速水は、つつー…と首筋からうなじへ指を這わせた。
「……っ」
口を塞がれている舞は、ピクンと肩を震わせる。

次に、ストッキングが艶めかしい脚へと手を伸ばす。
きちっと閉じた太腿をこじ開け、内股を基点に、キュロットの奥までの稜線に指を這わせた。
「……っ…んっ……」
舞は、またピクンと肩を震わせ、次第に息が荒くなっってきた。

今度は、巧みな指使いで舞の上着の前を開け、ブラウスのボタンを一つ二つ開けてゆく。
そして、露になった胸元に手を入れる。巧妙に奥のホックを外し、柔らかい丘をなぞるように触れた。
「……んっ…っ……んっ〜〜〜……」
舞の息が荒くなり、嬌声にも似た甘い吐息を吐きながら、全身をピクンと震わせる。



「舞…可愛いよ」
ようやく口を離し、愛しい人の最も『可愛い姿』を、満足げに眺める速水。
「はぁ…はぁ……」
全身を真っ赤に染め上げ、うっとりした表情のままで余韻に浸る舞。

「も…う…許せ……昼の…授業……が」
このままでは、理性が欲求に屈服してしまう。そうなったら昼の授業どころの問題ではなくなってしまう。せめて授業が終わるまでは…そう思った舞は、速水に懇願した。

「な〜んだ、そう言う事か。大丈夫、僕にまかせなよ」
そう言うと、速水はカウンターの中に入って電話をかけた。
「もしもし?速水です。実は芝村が急に熱を出しまして…はい…僕が家まで送りますので…はい…先生にお伝え下さい…はい…はい、分かりました…では、失礼します」
(ガチャン☆)
「はい、これで大丈夫だよ☆」
電話を切ると、速水はぽややん顔に笑みを浮かべて言った。

「おじさ〜ん、帰るね。お金は置いておくから。じゃ、ごちそう様!」
速水は、厨房から出てこないオヤジに声をかけ、舞をお姫様だっこした。
「舞、大丈夫だよ。

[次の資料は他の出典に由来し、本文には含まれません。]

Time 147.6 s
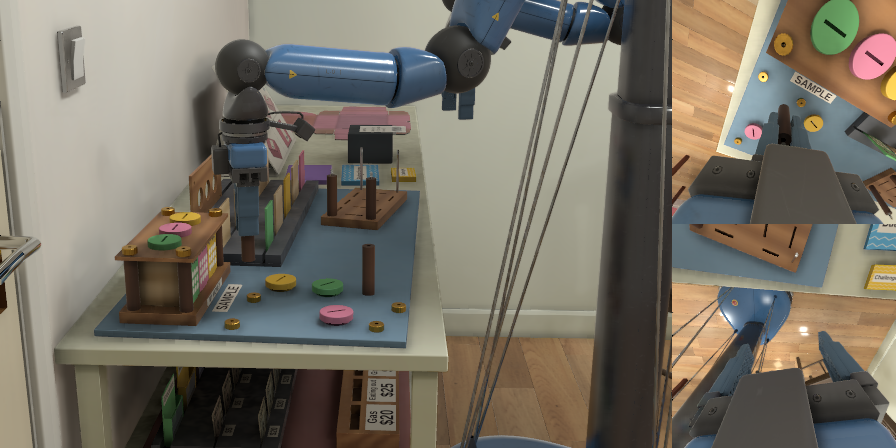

僕が『看病』してあげるからね」
「ま、待て!私は病気ではないぞ!!」
手足をじたばたさせて、速水に抗議する舞。
「それなら朝まで平気だね☆」
「たわけが!ええい!離せ、離さぬか〜〜!!!」
舞の抗議を無視し、速水は舞をお姫様だっこしたまま、味のれんを後にした。



「パンサーからイーグルへ。目標は授業をサボり、どちらかの家へ向かう模様。どうぞ」
何故か厨房から出てきた奥様戦隊若宮が、気絶しているオヤジをカウンターへ座らせながら、通信機で連絡を取っていた。

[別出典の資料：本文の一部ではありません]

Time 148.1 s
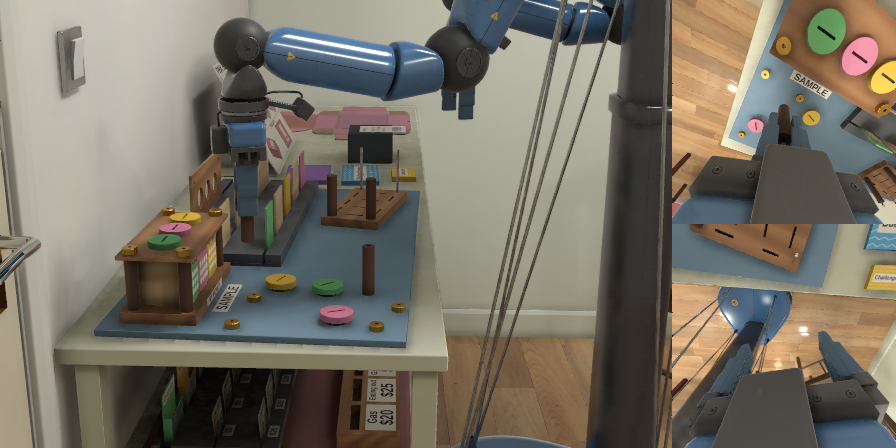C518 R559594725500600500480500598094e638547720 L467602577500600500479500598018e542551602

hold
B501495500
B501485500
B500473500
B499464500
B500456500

「こちらイーグル。目標がどちらの家へ向かうか特定されたし、監視を続行して下さい。オーヴァー」
小隊長執務室では、奥様戦隊善行が若宮の連絡を受けていた。
「さて、これは授業どころの問題ではありませんね……彼女は、確かハンガーでしたね」
善行は一言呟くと、通信機のスイッチを入れた。

「イーグルからシャークへ。目標が動きました、急ぎ準備に取りかかって下さい。どうぞ」
「こちらシャーク。了解したわ。でも、今日は幻獣の侵入で、昼にでも出撃要請が下るんじゃなかったの?どうぞ」
善行の通信に、ハンガーにいた奥様戦隊原は答える。
「こちらイーグル。その件ですか…ま、大丈夫です。準備が出来てないとか言い訳つけて、要請は無視しますよ。では、待ってますよ。オーヴァー」

通信を終えた奥様戦隊善行は、愛用のデジタルカメラを手にし、戦闘の時よりも真剣な表情で、執務室を後にした。